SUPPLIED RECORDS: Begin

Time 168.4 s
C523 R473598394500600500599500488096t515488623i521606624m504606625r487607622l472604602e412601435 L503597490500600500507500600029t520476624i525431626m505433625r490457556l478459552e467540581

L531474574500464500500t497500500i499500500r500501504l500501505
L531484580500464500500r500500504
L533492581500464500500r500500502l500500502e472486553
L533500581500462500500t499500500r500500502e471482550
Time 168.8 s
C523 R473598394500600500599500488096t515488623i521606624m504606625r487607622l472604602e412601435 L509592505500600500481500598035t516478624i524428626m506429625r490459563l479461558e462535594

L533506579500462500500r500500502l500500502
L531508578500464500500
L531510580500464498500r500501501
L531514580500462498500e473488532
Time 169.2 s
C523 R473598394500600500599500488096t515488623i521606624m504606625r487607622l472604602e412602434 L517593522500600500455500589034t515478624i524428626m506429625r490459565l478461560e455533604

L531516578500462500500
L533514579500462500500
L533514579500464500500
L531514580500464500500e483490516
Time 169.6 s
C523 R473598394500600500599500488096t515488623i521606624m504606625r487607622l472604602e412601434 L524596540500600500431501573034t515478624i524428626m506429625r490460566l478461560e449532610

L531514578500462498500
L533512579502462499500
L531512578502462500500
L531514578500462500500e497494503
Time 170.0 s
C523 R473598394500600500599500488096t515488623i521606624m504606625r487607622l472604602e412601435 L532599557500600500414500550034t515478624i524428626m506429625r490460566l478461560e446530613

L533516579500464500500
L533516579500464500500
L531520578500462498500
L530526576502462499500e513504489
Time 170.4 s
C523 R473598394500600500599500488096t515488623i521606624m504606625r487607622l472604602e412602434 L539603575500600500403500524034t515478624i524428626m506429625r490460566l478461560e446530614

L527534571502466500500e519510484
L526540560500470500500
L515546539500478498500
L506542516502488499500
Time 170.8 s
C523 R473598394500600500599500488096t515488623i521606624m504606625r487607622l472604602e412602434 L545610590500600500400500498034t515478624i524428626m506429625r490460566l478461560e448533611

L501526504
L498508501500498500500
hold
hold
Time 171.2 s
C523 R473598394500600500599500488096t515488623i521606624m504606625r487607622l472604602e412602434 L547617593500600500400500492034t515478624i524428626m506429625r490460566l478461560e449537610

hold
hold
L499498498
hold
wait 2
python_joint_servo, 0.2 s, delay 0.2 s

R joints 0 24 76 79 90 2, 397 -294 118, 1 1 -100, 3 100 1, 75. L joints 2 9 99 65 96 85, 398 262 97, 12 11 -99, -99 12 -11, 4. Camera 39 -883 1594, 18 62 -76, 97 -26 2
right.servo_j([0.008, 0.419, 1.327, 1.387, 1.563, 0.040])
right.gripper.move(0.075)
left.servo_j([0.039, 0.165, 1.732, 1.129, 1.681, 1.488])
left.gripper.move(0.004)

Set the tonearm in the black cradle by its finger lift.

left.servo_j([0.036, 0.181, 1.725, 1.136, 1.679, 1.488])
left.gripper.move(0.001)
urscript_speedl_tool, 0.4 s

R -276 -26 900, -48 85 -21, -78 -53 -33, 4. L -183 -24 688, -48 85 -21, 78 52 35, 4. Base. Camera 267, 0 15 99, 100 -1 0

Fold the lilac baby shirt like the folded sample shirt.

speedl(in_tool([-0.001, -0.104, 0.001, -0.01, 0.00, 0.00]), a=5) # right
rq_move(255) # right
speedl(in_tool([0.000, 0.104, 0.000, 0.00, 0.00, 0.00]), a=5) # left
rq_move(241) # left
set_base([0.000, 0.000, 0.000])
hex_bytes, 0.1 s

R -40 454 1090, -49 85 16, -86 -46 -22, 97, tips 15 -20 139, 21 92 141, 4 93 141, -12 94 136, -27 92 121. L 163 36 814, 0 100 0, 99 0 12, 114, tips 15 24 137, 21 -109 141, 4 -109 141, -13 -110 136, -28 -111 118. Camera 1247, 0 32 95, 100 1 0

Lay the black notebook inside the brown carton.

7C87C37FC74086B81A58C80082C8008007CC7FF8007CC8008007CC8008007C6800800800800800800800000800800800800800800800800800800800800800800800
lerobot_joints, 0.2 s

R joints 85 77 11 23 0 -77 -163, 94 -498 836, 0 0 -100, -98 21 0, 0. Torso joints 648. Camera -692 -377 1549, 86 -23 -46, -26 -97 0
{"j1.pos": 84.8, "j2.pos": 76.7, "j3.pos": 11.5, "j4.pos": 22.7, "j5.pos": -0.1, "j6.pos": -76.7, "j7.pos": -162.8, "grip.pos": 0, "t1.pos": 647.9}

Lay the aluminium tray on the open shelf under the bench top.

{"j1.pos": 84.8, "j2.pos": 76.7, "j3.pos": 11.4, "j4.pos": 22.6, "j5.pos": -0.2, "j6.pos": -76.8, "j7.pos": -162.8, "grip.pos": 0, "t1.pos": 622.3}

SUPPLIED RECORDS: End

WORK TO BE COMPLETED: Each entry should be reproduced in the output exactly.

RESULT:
Time 168.4 s
C523 R473598394500600500599500488096t515488623i521606624m504606625r487607622l472604602e412601435 L503597490500600500507500600029t520476624i525431626m505433625r490457556l478459552e467540581

L531474574500464500500t497500500i499500500r500501504l500501505
L531484580500464500500r500500504
L533492581500464500500r500500502l500500502e472486553
L533500581500462500500t499500500r500500502e471482550
Time 168.8 s
C523 R473598394500600500599500488096t515488623i521606624m504606625r487607622l472604602e412601435 L509592505500600500481500598035t516478624i524428626m506429625r490459563l479461558e462535594

L533506579500462500500r500500502l500500502
L531508578500464500500
L531510580500464498500r500501501
L531514580500462498500e473488532
Time 169.2 s
C523 R473598394500600500599500488096t515488623i521606624m504606625r487607622l472604602e412602434 L517593522500600500455500589034t515478624i524428626m506429625r490459565l478461560e455533604

L531516578500462500500
L533514579500462500500
L533514579500464500500
L531514580500464500500e483490516
Time 169.6 s
C523 R473598394500600500599500488096t515488623i521606624m504606625r487607622l472604602e412601434 L524596540500600500431501573034t515478624i524428626m506429625r490460566l478461560e449532610

L531514578500462498500
L533512579502462499500
L531512578502462500500
L531514578500462500500e497494503
Time 170.0 s
C523 R473598394500600500599500488096t515488623i521606624m504606625r487607622l472604602e412601435 L532599557500600500414500550034t515478624i524428626m506429625r490460566l478461560e446530613

L533516579500464500500
L533516579500464500500
L531520578500462498500
L530526576502462499500e513504489
Time 170.4 s
C523 R473598394500600500599500488096t515488623i521606624m504606625r487607622l472604602e412602434 L539603575500600500403500524034t515478624i524428626m506429625r490460566l478461560e446530614

L527534571502466500500e519510484
L526540560500470500500
L515546539500478498500
L506542516502488499500
Time 170.8 s
C523 R473598394500600500599500488096t515488623i521606624m504606625r487607622l472604602e412602434 L545610590500600500400500498034t515478624i524428626m506429625r490460566l478461560e448533611

L501526504
L498508501500498500500
hold
hold
Time 171.2 s
C523 R473598394500600500599500488096t515488623i521606624m504606625r487607622l472604602e412602434 L547617593500600500400500492034t515478624i524428626m506429625r490460566l478461560e449537610

hold
hold
L499498498
hold
wait 2
python_joint_servo, 0.2 s, delay 0.2 s

R joints 0 24 76 79 90 2, 397 -294 118, 1 1 -100, 3 100 1, 75. L joints 2 9 99 65 96 85, 398 262 97, 12 11 -99, -99 12 -11, 4. Camera 39 -883 1594, 18 62 -76, 97 -26 2
right.servo_j([0.008, 0.419, 1.327, 1.387, 1.563, 0.040])
right.gripper.move(0.075)
left.servo_j([0.039, 0.165, 1.732, 1.129, 1.681, 1.488])
left.gripper.move(0.004)

Set the tonearm in the black cradle by its finger lift.

left.servo_j([0.036, 0.181, 1.725, 1.136, 1.679, 1.488])
left.gripper.move(0.001)
urscript_speedl_tool, 0.4 s

R -276 -26 900, -48 85 -21, -78 -53 -33, 4. L -183 -24 688, -48 85 -21, 78 52 35, 4. Base. Camera 267, 0 15 99, 100 -1 0

Fold the lilac baby shirt like the folded sample shirt.

speedl(in_tool([-0.001, -0.104, 0.001, -0.01, 0.00, 0.00]), a=5) # right
rq_move(255) # right
speedl(in_tool([0.000, 0.104, 0.000, 0.00, 0.00, 0.00]), a=5) # left
rq_move(241) # left
set_base([0.000, 0.000, 0.000])
hex_bytes, 0.1 s

R -40 454 1090, -49 85 16, -86 -46 -22, 97, tips 15 -20 139, 21 92 141, 4 93 141, -12 94 136, -27 92 121. L 163 36 814, 0 100 0, 99 0 12, 114, tips 15 24 137, 21 -109 141, 4 -109 141, -13 -110 136, -28 -111 118. Camera 1247, 0 32 95, 100 1 0

Lay the black notebook inside the brown carton.

7C87C37FC74086B81A58C80082C8008007CC7FF8007CC8008007CC8008007C6800800800800800800800000800800800800800800800800800800800800800800800
lerobot_joints, 0.2 s

R joints 85 77 11 23 0 -77 -163, 94 -498 836, 0 0 -100, -98 21 0, 0. Torso joints 648. Camera -692 -377 1549, 86 -23 -46, -26 -97 0
{"j1.pos": 84.8, "j2.pos": 76.7, "j3.pos": 11.5, "j4.pos": 22.7, "j5.pos": -0.1, "j6.pos": -76.7, "j7.pos": -162.8, "grip.pos": 0, "t1.pos": 647.9}

Lay the aluminium tray on the open shelf under the bench top.

{"j1.pos": 84.8, "j2.pos": 76.7, "j3.pos": 11.4, "j4.pos": 22.6, "j5.pos": -0.2, "j6.pos": -76.8, "j7.pos": -162.8, "grip.pos": 0, "t1.pos": 622.3}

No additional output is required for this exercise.